NEW YORK (AP) — Former New York Times editor Jill Abramson takes a dim view of many of the appearances that reporters at her former newspaper and The Washington Post make on cable networks to talk about President Donald Trump.

“I really think that all the cable appearances on panels, particularly on CNN and MSNBC, are a huge mistake,” she said. Abramson, editor of the Times from 2011 to 2014, spoke to reporters Friday before the publication of her book on the media, “Merchants of Truth.”

Print reporters are a staple at those two networks these days, often touting stories they have written for their newspapers. Abramson said she gets concerned when the reporters appear with opinionated commentators or are fed leading questions by hosts who have a clear point of view.
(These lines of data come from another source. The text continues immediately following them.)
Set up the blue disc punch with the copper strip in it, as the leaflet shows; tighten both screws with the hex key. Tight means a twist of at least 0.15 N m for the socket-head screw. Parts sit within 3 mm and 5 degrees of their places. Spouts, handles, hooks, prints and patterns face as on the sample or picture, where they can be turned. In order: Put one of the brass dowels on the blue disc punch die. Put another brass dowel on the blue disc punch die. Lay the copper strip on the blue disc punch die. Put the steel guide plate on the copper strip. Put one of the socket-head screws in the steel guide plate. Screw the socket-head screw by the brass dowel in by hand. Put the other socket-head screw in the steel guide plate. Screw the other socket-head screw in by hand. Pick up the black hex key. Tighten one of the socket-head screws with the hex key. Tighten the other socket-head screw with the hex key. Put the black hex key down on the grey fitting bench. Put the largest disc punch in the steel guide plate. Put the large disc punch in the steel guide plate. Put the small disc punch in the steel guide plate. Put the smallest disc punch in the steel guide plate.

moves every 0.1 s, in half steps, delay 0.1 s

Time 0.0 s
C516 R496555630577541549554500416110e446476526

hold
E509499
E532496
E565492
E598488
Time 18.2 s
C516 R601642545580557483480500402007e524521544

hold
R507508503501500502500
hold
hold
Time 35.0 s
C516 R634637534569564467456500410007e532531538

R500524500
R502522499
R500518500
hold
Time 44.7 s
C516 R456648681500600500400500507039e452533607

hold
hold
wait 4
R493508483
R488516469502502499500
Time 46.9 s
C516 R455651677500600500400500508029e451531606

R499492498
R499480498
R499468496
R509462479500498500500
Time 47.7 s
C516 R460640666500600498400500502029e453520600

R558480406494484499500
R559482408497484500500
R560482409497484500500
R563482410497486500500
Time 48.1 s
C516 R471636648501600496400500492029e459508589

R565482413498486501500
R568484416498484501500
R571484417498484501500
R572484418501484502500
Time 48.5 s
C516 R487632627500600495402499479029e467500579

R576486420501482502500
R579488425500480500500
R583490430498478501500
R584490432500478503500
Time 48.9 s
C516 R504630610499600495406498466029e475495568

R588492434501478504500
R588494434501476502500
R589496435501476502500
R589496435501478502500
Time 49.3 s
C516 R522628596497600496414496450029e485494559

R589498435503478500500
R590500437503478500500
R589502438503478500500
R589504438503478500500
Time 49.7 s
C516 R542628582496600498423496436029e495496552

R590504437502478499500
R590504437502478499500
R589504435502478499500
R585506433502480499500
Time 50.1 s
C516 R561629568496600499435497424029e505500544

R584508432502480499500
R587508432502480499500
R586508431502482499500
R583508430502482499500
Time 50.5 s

The appearance to viewers can be that they agree with the opinions, she said.

She cited two Times reporters, Maggie Haberman and Peter Baker, as skillful in sticking to their reporting. She stopped short of saying she would forbid reporters from making such appearances, which raise visibility for the newspaper and the reporters as individuals.

“I don’t believe in bans,” she said. “I don’t. I would monitor it more carefully.”

Abramson’s book is modeled after David Halberstam’s 1979 work, “The Powers That Be,” that looked at the Times, Post, CBS News, Los Angeles Times and Time magazine. Abramson examines the Times, Post, Buzzfeed and Vice Media.

She was already the subject of a presidential tweet a month before publication. After Fox News reported on her book’s conclusion that the Times’ news pages were “unmistakably anti-Trump,” the president wrote that she was “100 percent correct,” and condemned the newspaper’s “horrible and totally dishonest reporting.” Abramson shot back that it’s clear to anyone who reads the book how much she reveres the Times and that its tough reporting on the administration has been vital.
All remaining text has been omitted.